Contestants must correctly identify famous people only by looking at photographs of their anuses.

"Brad Pitt?"

"I'm sorry, Larry, that's Jay Leno. -1, Nancy, your turn - name that anus!"

tatterdemalion, Jan 28 2012

Celebrity_20Stools [hippo, Jan 29 2012]

Famous_20Anus [hippo, Jan 29 2012]

Bowel_20habits_20of_20the_20stars [hippo, Jan 29 2012]


       I'm all for expressive freedom and unfettered creativity, but some ideas are best left unposted, my friend.
Alterother, Jan 28 2012

       sp. unfetid creativity.
spidermother, Jan 28 2012

       "...Why yes, that is obviously - hey, wait a minute! What the heck is that gerbil doing in there?..." I have a suspicion you are going to have a rough time pitching this one to the network executives (don't quit your day job)!
Grogster, Jan 29 2012

       "Michael Moore is correct! Truly an anus horribilis."
spidermother, Jan 29 2012

       How do you propose to get these pictures? Unless you're Kim Kardashian closeups of the anus aren't usually posted on the front page of a star's resume.
doctorremulac3, Jan 29 2012

       You could just lie about the pictures.
bungston, Jan 29 2012

       //You could just lie about the pictures// works only with non-litigious celebrities.
mouseposture, Jan 29 2012

       Use Made up celebrities. “That looks to me like Denise P. MacGerald, international roller hockey star”. “Sorry, no points.
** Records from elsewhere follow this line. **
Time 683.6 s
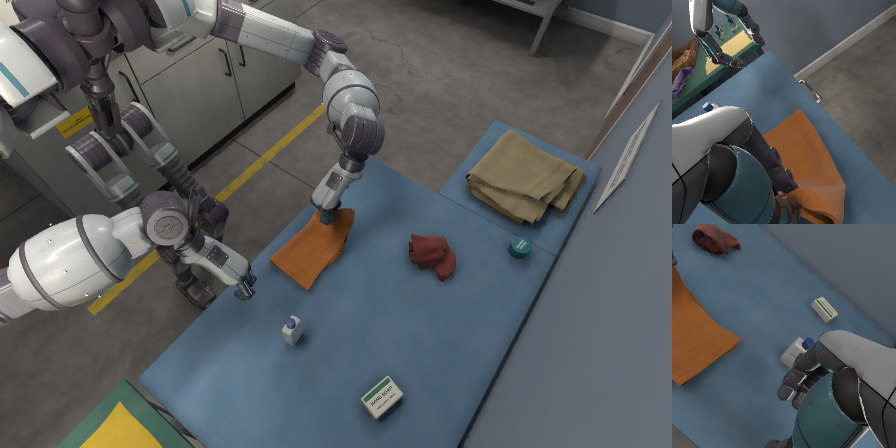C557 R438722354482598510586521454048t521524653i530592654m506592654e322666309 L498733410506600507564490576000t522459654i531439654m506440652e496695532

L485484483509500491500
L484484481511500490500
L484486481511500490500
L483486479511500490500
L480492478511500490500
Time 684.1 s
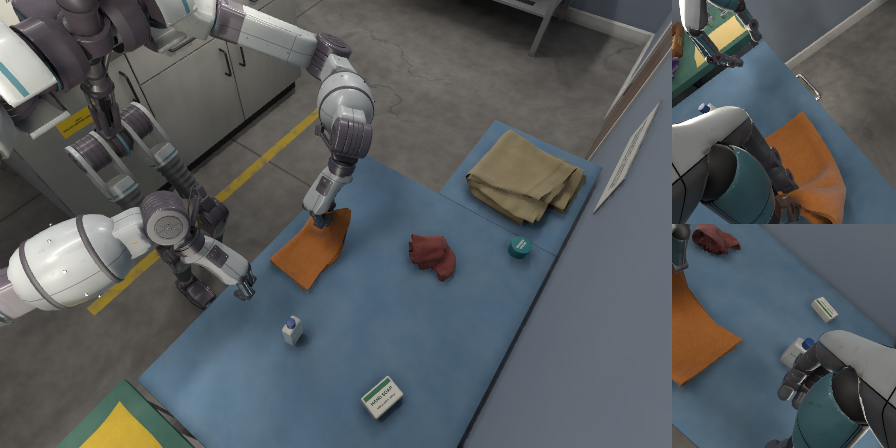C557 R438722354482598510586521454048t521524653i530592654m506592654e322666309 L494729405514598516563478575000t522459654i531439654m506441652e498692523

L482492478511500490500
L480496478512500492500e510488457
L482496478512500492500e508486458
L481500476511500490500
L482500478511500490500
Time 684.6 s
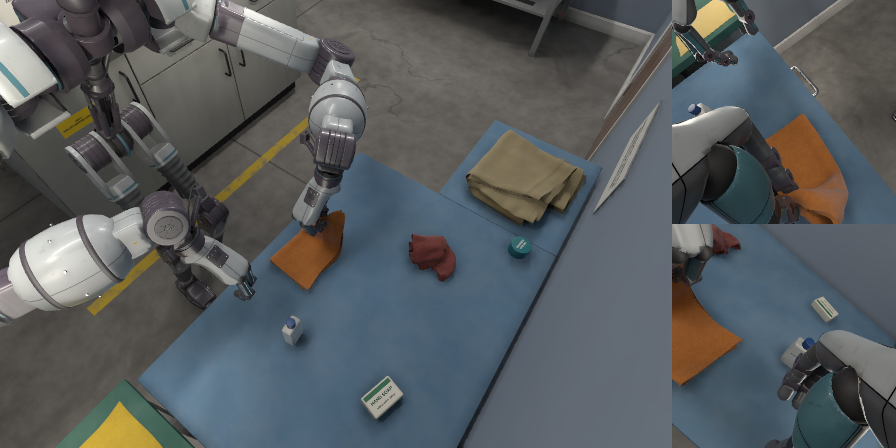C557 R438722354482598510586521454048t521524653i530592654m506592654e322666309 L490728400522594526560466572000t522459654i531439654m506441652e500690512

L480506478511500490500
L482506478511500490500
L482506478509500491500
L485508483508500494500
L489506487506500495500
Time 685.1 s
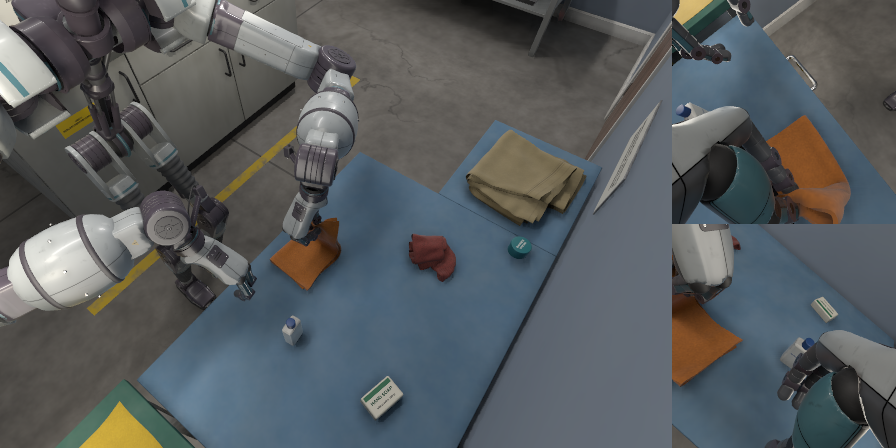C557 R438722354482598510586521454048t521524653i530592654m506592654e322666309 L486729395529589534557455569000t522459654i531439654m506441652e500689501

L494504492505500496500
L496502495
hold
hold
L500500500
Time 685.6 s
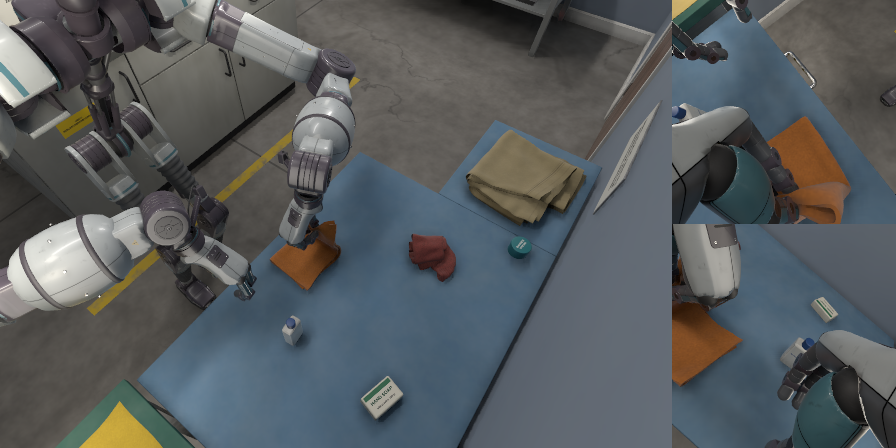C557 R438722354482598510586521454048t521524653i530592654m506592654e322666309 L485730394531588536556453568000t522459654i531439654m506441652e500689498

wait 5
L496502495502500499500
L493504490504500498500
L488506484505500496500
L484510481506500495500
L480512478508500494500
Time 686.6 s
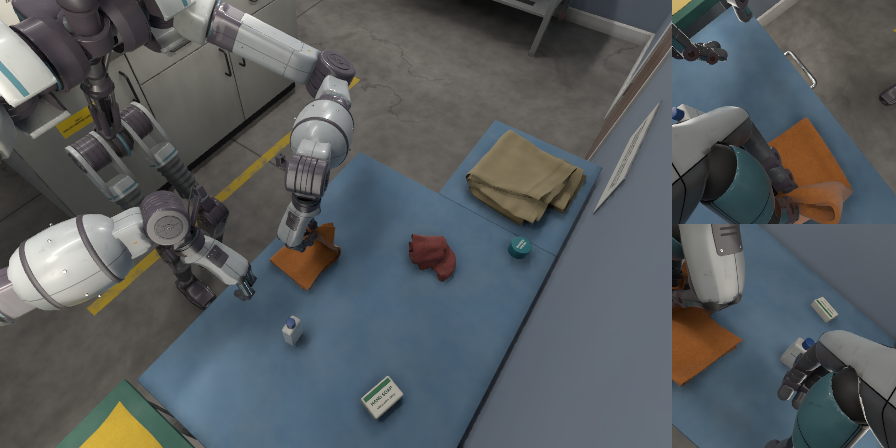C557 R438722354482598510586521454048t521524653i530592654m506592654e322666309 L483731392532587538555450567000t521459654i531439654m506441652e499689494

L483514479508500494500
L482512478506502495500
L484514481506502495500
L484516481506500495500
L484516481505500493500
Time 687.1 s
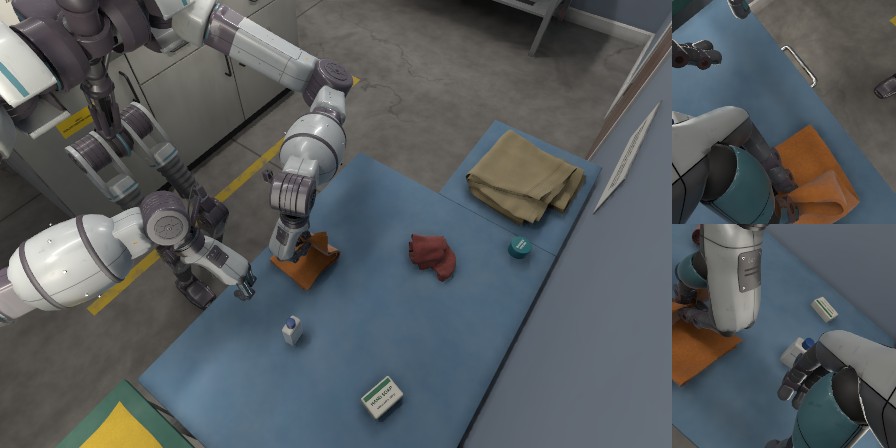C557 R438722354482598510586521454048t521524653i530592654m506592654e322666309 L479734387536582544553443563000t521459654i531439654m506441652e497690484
It's heavy metal bassist Ethel Ungulatant. Better luck in the Ordinary Member of the Public Belly Button round”.
pocmloc, Jan 29 2012

       //Ethel Ungulatant// Famously litigious. Sometimes went even further. The editorial offices of Gleanings in Bee Culture were firebombed following publication of an unflattering photo.
mouseposture, Jan 29 2012

       Not the same person at all. Must be an unfortunate coincidence. All our celebrites are guaranteed 100% made up.
pocmloc, Jan 29 2012

       That was Ethel's beef with Bee Culture. He hated being photographed without makeup.
mouseposture, Jan 29 2012

       "We came, we saw, we clicked the link."   
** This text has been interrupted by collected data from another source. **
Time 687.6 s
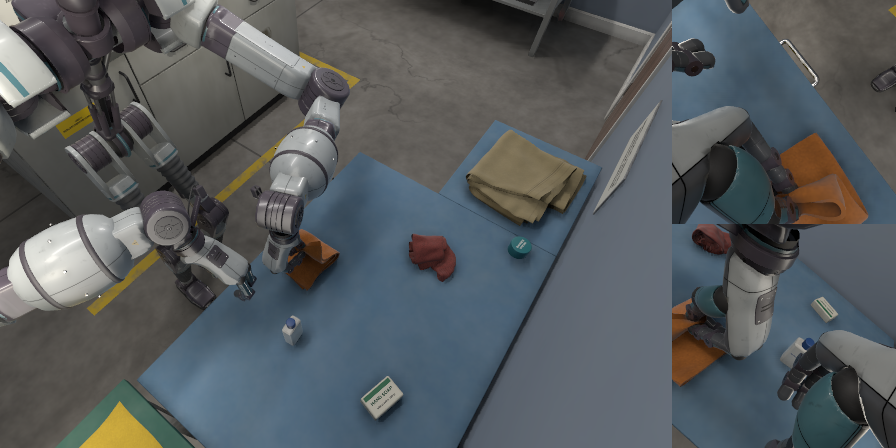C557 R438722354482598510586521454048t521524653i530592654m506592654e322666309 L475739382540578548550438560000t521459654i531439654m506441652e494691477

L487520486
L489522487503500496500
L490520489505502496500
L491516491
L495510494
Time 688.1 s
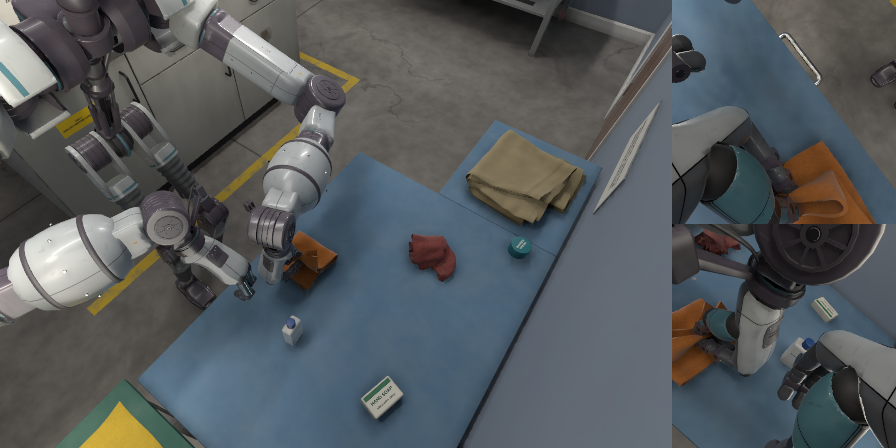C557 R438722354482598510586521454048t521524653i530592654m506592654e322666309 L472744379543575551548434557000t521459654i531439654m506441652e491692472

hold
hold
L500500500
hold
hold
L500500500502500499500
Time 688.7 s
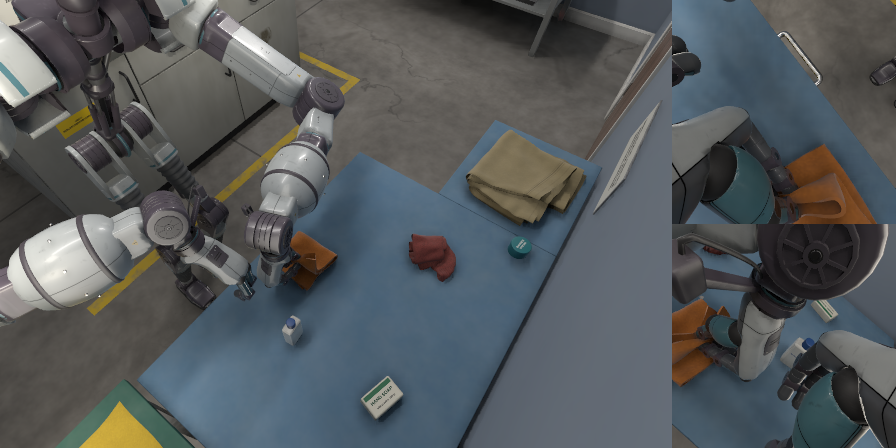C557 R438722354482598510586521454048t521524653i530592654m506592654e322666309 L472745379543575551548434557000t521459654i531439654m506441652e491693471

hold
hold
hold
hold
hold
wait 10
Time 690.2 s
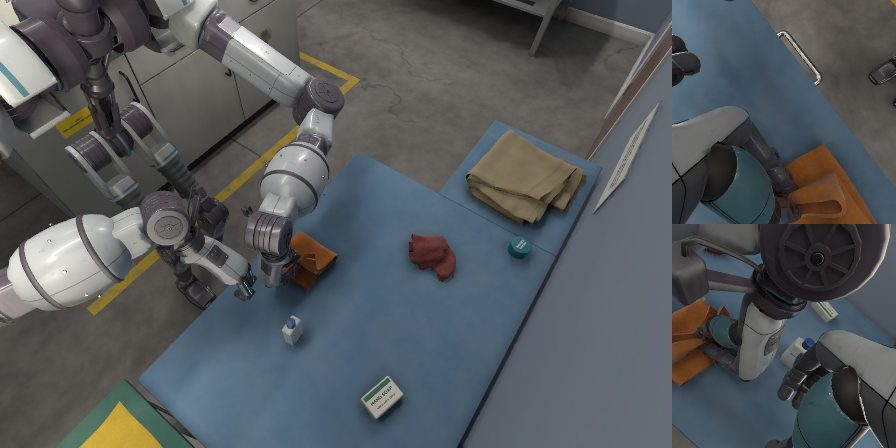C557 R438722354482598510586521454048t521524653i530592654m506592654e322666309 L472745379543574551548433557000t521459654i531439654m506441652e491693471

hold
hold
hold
       After that, nothing but regrets. [-}
8th of 7, Jan 29 2012

       Sorry to see that [hippo] was forced to go rummaging around in the bowels of the bakery to prove this was halfbaked already. Poor guy.
blissmiss, Jan 29 2012

       I think this is a little different than any of those. Perhaps it could be one of the games on Famous Anus.   

       Regards the issue of obtaining material, of course this program will be such a monstrous hit that the rich and famous will be lining up to submit their buttholes for consideration.
tatterdemalion, Jan 29 2012

       [-] If I wanted to look at a bunch of famous assholes, I'd just turn on Jersey Shore.
ytk, Jan 30 2012

blissmiss, Jan 30 2012

       Jennifer Aniston
rcarty, Jan 31 2012

       Is here?
blissmiss, Jan 31 2012

       Is this the O'Reilly Factor?
RayfordSteele, Feb 01 2012

       /Famous Anus/ competition would have a cup for the winners.   

       Otherwise known as the FA cup.
Ling, Feb 03 2012

       I inadvertently stole [MaxwellBuchannan]'s line above, and later stumbled upon his original via the random button. I won't bother posting a link; anyone interested can look up his anus horribilis.
spidermother, Feb 03 2012

       In just 28 years it is projected there will be 9otherwise Billion people living on planet Earth.   

       4.5 BILLION are projected to be living in seriously malnutrition.   

       Thank the stars we have everyone on the case.   

       No low cost food domes, no simple water stills.   

       A celebrity butt identifier. Bravo!